Уже ранние стихи М. Ю. Лермонтова, полные размышлений, напоминают о жизни и смерти, о добре и зле, о смысле бытия, о любви и верности, о прошлом и будущем.
Редеют бледные туманы
Над бездной смерти роковой,
И вновь стоят передо мной
Веков протекших великаны
В юности он мечтал о жизни светлой и прекрасной. Рисовал в своем воображении свободных и гордых героев, людей пылкого сердца, могучей воли. Они верны клятве и способны погибнуть за родину, за идею, за верность самим себе. В окружающей жизни их не было, и Лермонтов наделял их собственными чертами, своими мыслями, характером, своей волей. Таков Мцыри – «любимый идеал поэта», таков и лирический герой стихотворения «Парус»

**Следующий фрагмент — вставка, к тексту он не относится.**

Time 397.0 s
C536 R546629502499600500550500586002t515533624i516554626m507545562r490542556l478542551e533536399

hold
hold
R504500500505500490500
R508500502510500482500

....А он, мятежный, просит бури,
Как будто в бури есть покой.
То общество, с которым Лермонтов был связан по рождению и воспитанию, стало для него олицетворением лжи, жестокости, лицемерия, бездуховности.
...Мелькают образы бездушных людей,
Приличьем стянутые маски,
- Пишет он в стихотворении «1е января». Именно поэтому на последующем творчестве поэта лежит печать разочарования и одиночества, а в некоторых произведениях звучат даже мотивы обреченности.
Лирическое “я” раннего Лермонтова предстает в противоречии между героической натурой, жаждущей свободы, активной деятельности, и реальным положением героя в обществе, которое не нуждается в его подвигах. Мечты юного Лермонтова о гражданском деянии, о славе, желание испытать судьбу роднят его с поэтами-декабристами, с Байроном, с их мятежными и гордыми лирическими героями. Эти романтические мотивы звучат в стихах “Из Андрея Шенье”: “За дело общее, быть может, я паду...”, “Я грудью шел вперед, я жертвовал собой...” , “Я рожден, чтоб целый мир был зритель Торжества иль гибели моей...” Однако мечты эти оказываются неисполненными: никто не требует от поэта и его лирического героя отваги. Поэт чувствует, что жизнь его протекает “без цели”, что он “чужд всему”. Отрицание “толпы людей”, “света” носит в ранней лирике Лермонтова всеохватывающий характер:
Коварной жизнью недовольный,
Обманут низкой клеветой...
Эта фраза помогает понять суть претензий героя к обществу. Постепенно все явственнее проступают и контуры “толпы”, “здешнего света”, где подлинные ценности оказываются поверженными:
Поверь: великое земное
Различно с мыслями людей.
Сверши с успехом дело злое —
Велик; не удалось — злодей.
В свете, где царят “притворное внимание”, “клевета”, “зависть”, “обман” и “зло”, герой выглядит “странным”, чувствует себя одиноким и обреченным на непонимание и ненависть:
Настанет день — и миром осужденный,
Чужой в родном краю...
Юношеское лирическое “я” у Лермонтова еще во многом условно. Своеобразие его в том, что через автобиографические события, детали, впечатления автор представляет своего героя как бы в разных ипостасях: то мятежником, то демоном.
В юношеской лирике герой Лермонтова по масштабу своих грандиозных переживаний предстает равновеликим мирозданию. Духовная мощь личности не уступает творческой силе Бога. В стихотворении “Нет, я не Байрон, я другой... ” он говорит:
…Кто?
Толпе мои расскажет думы?
Я — или Бог — или никто!
Его лирическое “я” может ощущать гармонию со Вселенной, устремляться в небеса на свою духовную родину. В стихотворении “Ангел” он говорит о душе:
И звуков небес заменить не могли
Ей скучные песни земли.
Но чаще лирическое “я” противостоит мирозданию, отвергая его несовершенство и бунтуя. Двойственность сознания героя характерна для ранней лирики Лермонтова. Тяготение к высшему идеальному миру, к совершенной, осязаемой красоте и музыкальности, тоска по земному счастью, человеческому участию и разочарование в морали “света”, в любви, дружбе, отрицание ценностей земного бытия, стремление обрести гармонию с мировым целым и сознание безнадежности своей мечты — все эти противоречия лирического героя заставляют его вглядеться в себя. В центре лирики оказывается непрерывный процесс внутреннего размышления, в котором тесно спаяны гражданские, философские, интимные переживания.